Pop Culture Heroines

Strong Female Characters in Popular Culture

Reclaiming our imagination

April 25th, 2008 by john

Has anybody else noticed how it has suddenly become terribly unfashionable to have an imagination?

It used to be a real point of pride among the terminally smug that they never enjoyed movies nearly as much as the books they were based on -

“because the books allow you to use your own imagination.”

If you were to read books like “To Kill a Mockingbird”, you’d discover the subtle joys of learning to walk a little in someone else’s shoes. You’d see how much both you and that other person might grow as a result, and how much richer the world might appear - not necessarily nicer, or easier, but undoubtedly a richer place for hearts and imaginations to roam.

Image from cover of To Kill a MockingbirdThe sequence at the end, where Scout discovers the strange, lost soul of Boo Radley, remains one of my favourite pieces of understated storytelling.

Where did that all go?

Sure, there are zombie-wasters and vampire-slayers aplenty in fiction. There are girls who can leap across tall buildings and scour the cosmic wastes for new worlds, pilot starfighters and face off alien invaders. Heck, we even have heroines who can mend themselves after being burned to a crisp. That kind of imagination is cool, and we get oodles of extra portions with each new movie, each new TV series - but remember that these are just stories. Watch them, enjoy them, but try to remember your place in the Universe when the real world floods back in.

Just lately, it seems to have become almost offensive to suggest we might be able to imagine ourselves in any clothes but the ones we were wearing… in any skin other than the one we were born with.

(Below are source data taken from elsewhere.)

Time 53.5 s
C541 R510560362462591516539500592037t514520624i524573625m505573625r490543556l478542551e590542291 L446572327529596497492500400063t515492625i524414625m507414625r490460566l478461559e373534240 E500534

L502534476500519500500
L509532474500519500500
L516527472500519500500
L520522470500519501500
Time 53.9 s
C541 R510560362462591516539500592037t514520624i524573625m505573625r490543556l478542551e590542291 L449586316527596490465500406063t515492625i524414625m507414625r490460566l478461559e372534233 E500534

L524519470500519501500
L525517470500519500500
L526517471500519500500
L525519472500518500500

How dare we assume we could walk in another person’s shoes, or see through any eyes other than the ones our limited little life-experience would allow us?

I always used to baulk slightly when people described something as being “beyond imagination”. It always seemed, at least to me, to miss the point of actually having an imagination.

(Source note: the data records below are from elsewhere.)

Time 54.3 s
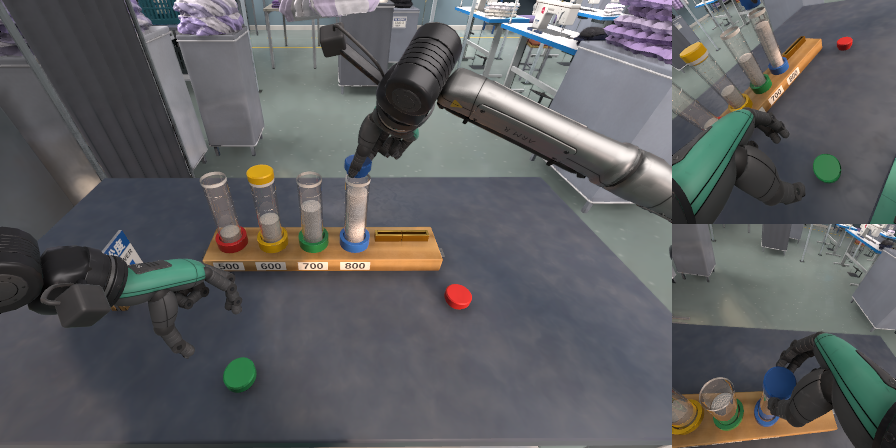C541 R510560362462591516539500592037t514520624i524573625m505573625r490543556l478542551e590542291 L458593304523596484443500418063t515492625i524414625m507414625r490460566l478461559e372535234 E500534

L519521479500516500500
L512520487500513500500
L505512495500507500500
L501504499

But just lately, such phrases appear to have become somewhat ubiquitous. We are told on a fairly regular basis about situations which most of us, apparently, “cannot even begin to imagine.” We are reminded that certain attitudes have been “hard wired” into us, and we are lectured about the fragility of our world view.

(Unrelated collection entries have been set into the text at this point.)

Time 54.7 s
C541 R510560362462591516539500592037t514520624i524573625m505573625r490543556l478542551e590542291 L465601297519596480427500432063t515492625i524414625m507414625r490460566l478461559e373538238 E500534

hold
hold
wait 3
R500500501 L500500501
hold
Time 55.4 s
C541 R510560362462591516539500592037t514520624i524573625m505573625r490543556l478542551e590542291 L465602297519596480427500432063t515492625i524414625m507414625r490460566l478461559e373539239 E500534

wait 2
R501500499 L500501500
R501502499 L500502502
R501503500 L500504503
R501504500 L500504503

To lose all sense of meaning, we need simply to step beyond the comfort zone of our dominant cultural ideology - yes, that’s right, we don’t even have to leave the planet, let alone the star system.

Maybe it really is arrogant of us to defy the prevailing wisdom, to take the Atticus Finch route and show some faith in our ability to empathise with those souls who walk the other side of the street.

But what else is there?

Our world only becomes precious when we see beyond it, when we take it out of the test tube and spend some time with its textures - the way Jane Eyre would have done, when a woman’s heroism was defined by her ability to reach beyond herself, and the walls that others built around her.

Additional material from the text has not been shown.